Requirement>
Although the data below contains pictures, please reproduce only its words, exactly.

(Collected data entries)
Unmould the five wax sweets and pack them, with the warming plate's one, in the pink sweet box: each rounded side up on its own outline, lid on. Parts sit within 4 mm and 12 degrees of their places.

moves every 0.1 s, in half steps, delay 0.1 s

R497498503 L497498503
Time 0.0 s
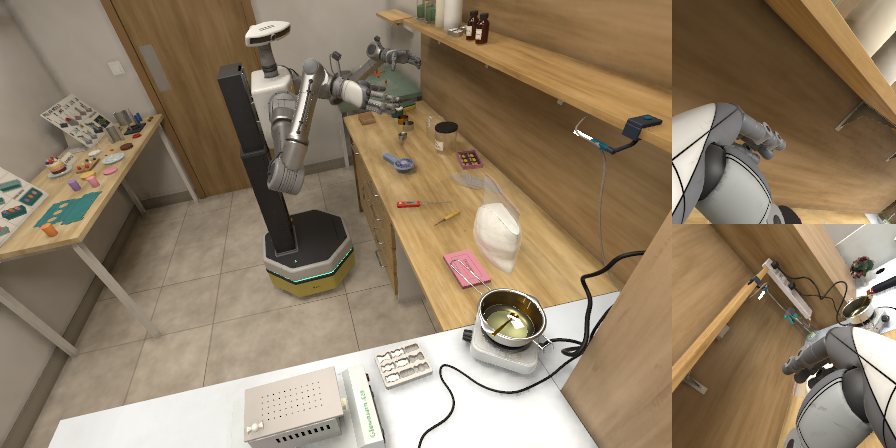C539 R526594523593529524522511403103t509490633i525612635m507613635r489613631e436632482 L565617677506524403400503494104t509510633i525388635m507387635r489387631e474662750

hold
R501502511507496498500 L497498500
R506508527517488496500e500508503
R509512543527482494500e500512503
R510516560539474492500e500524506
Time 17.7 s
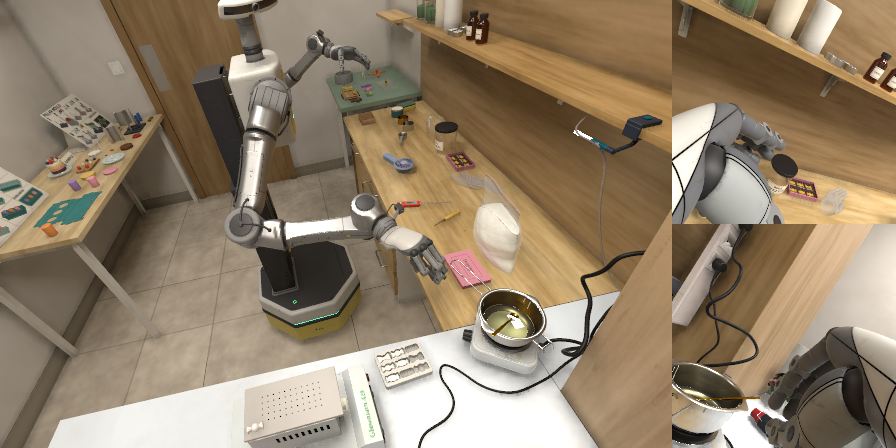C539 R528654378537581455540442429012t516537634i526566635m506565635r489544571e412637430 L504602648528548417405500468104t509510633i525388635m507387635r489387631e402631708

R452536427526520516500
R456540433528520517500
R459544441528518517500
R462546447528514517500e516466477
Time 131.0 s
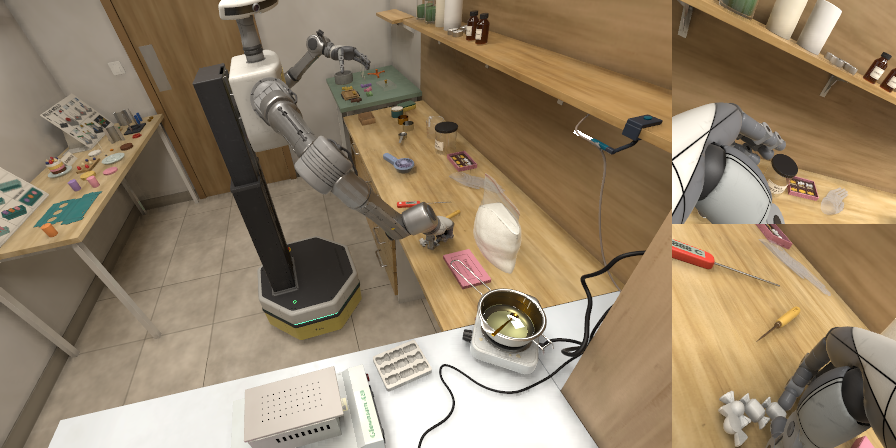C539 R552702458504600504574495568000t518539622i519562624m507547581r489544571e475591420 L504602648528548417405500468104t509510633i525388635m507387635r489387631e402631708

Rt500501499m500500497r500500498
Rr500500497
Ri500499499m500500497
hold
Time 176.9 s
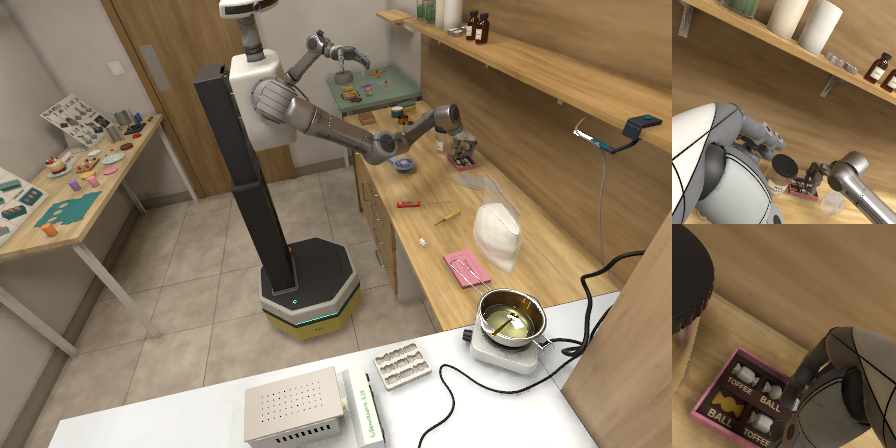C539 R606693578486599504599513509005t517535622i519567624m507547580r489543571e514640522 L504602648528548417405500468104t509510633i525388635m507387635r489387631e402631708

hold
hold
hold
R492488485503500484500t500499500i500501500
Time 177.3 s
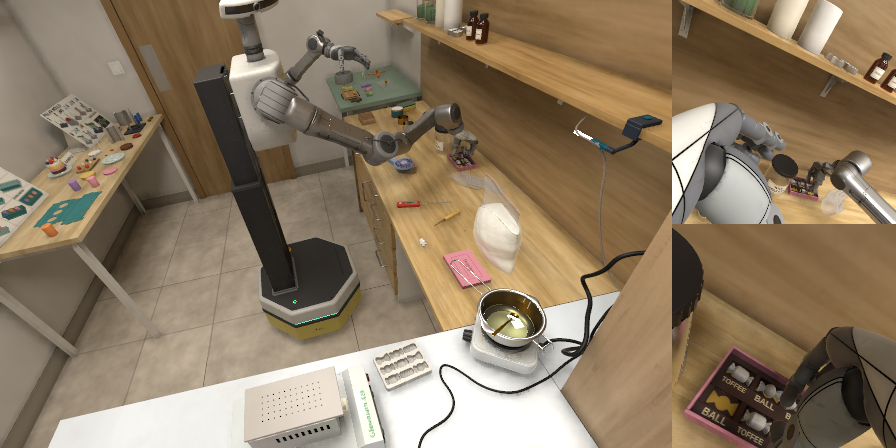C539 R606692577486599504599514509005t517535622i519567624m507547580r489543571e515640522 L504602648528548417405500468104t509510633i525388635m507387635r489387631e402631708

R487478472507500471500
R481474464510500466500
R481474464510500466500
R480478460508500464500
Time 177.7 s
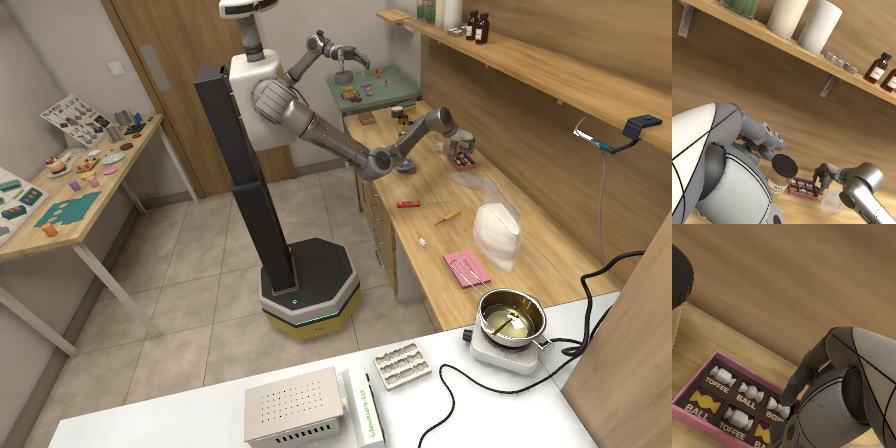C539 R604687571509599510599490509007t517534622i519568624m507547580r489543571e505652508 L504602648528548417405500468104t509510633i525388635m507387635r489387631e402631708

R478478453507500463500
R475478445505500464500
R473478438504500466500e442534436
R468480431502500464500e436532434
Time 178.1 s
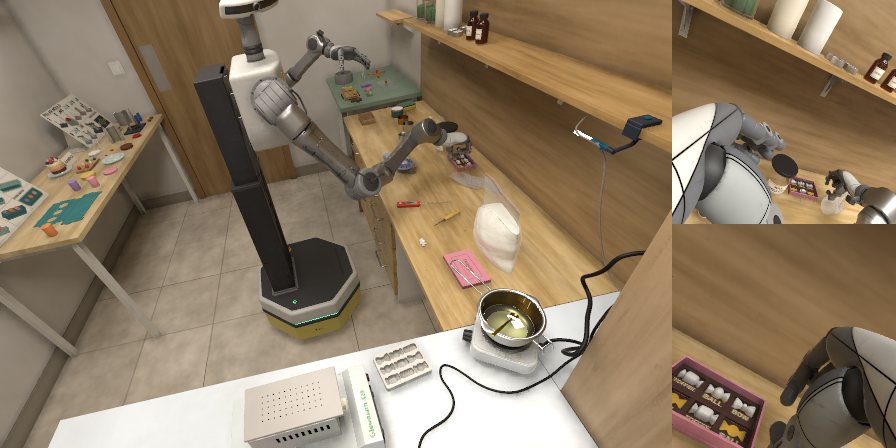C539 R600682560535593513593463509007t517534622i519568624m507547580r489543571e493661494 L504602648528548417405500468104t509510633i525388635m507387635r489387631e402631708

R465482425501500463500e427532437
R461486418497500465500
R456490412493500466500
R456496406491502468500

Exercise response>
Unmould the five wax sweets and pack them, with the warming plate's one, in the pink sweet box: each rounded side up on its own outline, lid on. Parts sit within 4 mm and 12 degrees of their places.

moves every 0.1 s, in half steps, delay 0.1 s

R497498503 L497498503
Time 0.0 s
C539 R526594523593529524522511403103t509490633i525612635m507613635r489613631e436632482 L565617677506524403400503494104t509510633i525388635m507387635r489387631e474662750

hold
R501502511507496498500 L497498500
R506508527517488496500e500508503
R509512543527482494500e500512503
R510516560539474492500e500524506
Time 17.7 s
C539 R528654378537581455540442429012t516537634i526566635m506565635r489544571e412637430 L504602648528548417405500468104t509510633i525388635m507387635r489387631e402631708

R452536427526520516500
R456540433528520517500
R459544441528518517500
R462546447528514517500e516466477
Time 131.0 s
C539 R552702458504600504574495568000t518539622i519562624m507547581r489544571e475591420 L504602648528548417405500468104t509510633i525388635m507387635r489387631e402631708

Rt500501499m500500497r500500498
Rr500500497
Ri500499499m500500497
hold
Time 176.9 s
C539 R606693578486599504599513509005t517535622i519567624m507547580r489543571e514640522 L504602648528548417405500468104t509510633i525388635m507387635r489387631e402631708

hold
hold
hold
R492488485503500484500t500499500i500501500
Time 177.3 s
C539 R606692577486599504599514509005t517535622i519567624m507547580r489543571e515640522 L504602648528548417405500468104t509510633i525388635m507387635r489387631e402631708

R487478472507500471500
R481474464510500466500
R481474464510500466500
R480478460508500464500
Time 177.7 s
C539 R604687571509599510599490509007t517534622i519568624m507547580r489543571e505652508 L504602648528548417405500468104t509510633i525388635m507387635r489387631e402631708

R478478453507500463500
R475478445505500464500
R473478438504500466500e442534436
R468480431502500464500e436532434
Time 178.1 s
C539 R600682560535593513593463509007t517534622i519568624m507547580r489543571e493661494 L504602648528548417405500468104t509510633i525388635m507387635r489387631e402631708

R465482425501500463500e427532437
R461486418497500465500
R456490412493500466500
R456496406491502468500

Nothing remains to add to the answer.